Michael thinks of a number no less than \(1\) and no greater than \(1000\). Victoria is only allowed to ask questions to which Michael can answer “yes” or “no” (Michael always tells the truth). Can Victoria figure out which number Michael thought of by asking \(10\) questions?

Can the equality \(K \times O \times T = U \times W \times E \times N \times H \times Y\) be true if the numbers from 1 to 9 are substituted for letters instead of the letters? Different letters correspond to different numbers.

Deep in a forest there is a small town of talking animals. Elephant, Crocodile, Rabbit, Monkey, Bear, Heron and Fox are friends. They each have a landline telephone and each two telephones are connected by a wire. How many wires were required?

In a room, there are 85 balloons – red and blue ones. It is known that: 1) at least one of the balls is red, 2) from each arbitrarily chosen pair of balls at least one is blue. How many red balls are there in the room?

Liz is 8 years older than Natasha. Two years ago Liz’s age was 3 times greater than Natasha’s. How old is Liz?

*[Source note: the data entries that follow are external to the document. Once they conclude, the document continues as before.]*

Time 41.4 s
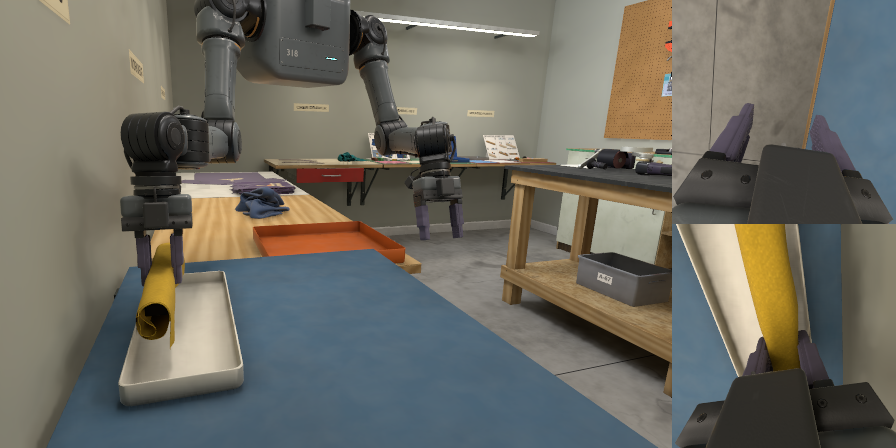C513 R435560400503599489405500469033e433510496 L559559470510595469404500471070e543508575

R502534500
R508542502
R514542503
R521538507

When Gulliver came to Lilliput, he found that there all things were exactly 12 times shorter than in his homeland. Can you say how many Lilliputian matchboxes fit into one of Gulliver’s matchboxes?

There are 6 locked suitcases and 6 keys to them. At the same time, it is not known to which suitcase each key fits. What is the smallest number of attempts you need to make in order to open all the suitcases for sure? And how many attempts will it take there are not 6 but 10 keys and suitcases?

If the Humpbacked Horse does not eat or sleep for seven days, it will lose its magical powers. Suppose he did not eat or sleep for a week. What should he do first of all by the end of the seventh day – eat or sleep, so as not to lose powers?

Decipher the following rebus (see the figure). Despite the fact that only two figures are known here, and all others are replaced by asterisks, the example can be restored.

The parliament of a certain country has two houses with an equal number of members. In order to make a decision on an important issue all the members voted and there were no abstentions. When the chairman announced that the decision had been taken with a 23-vote advantage, the opposition leader declared that the results had been rigged. How did he know it?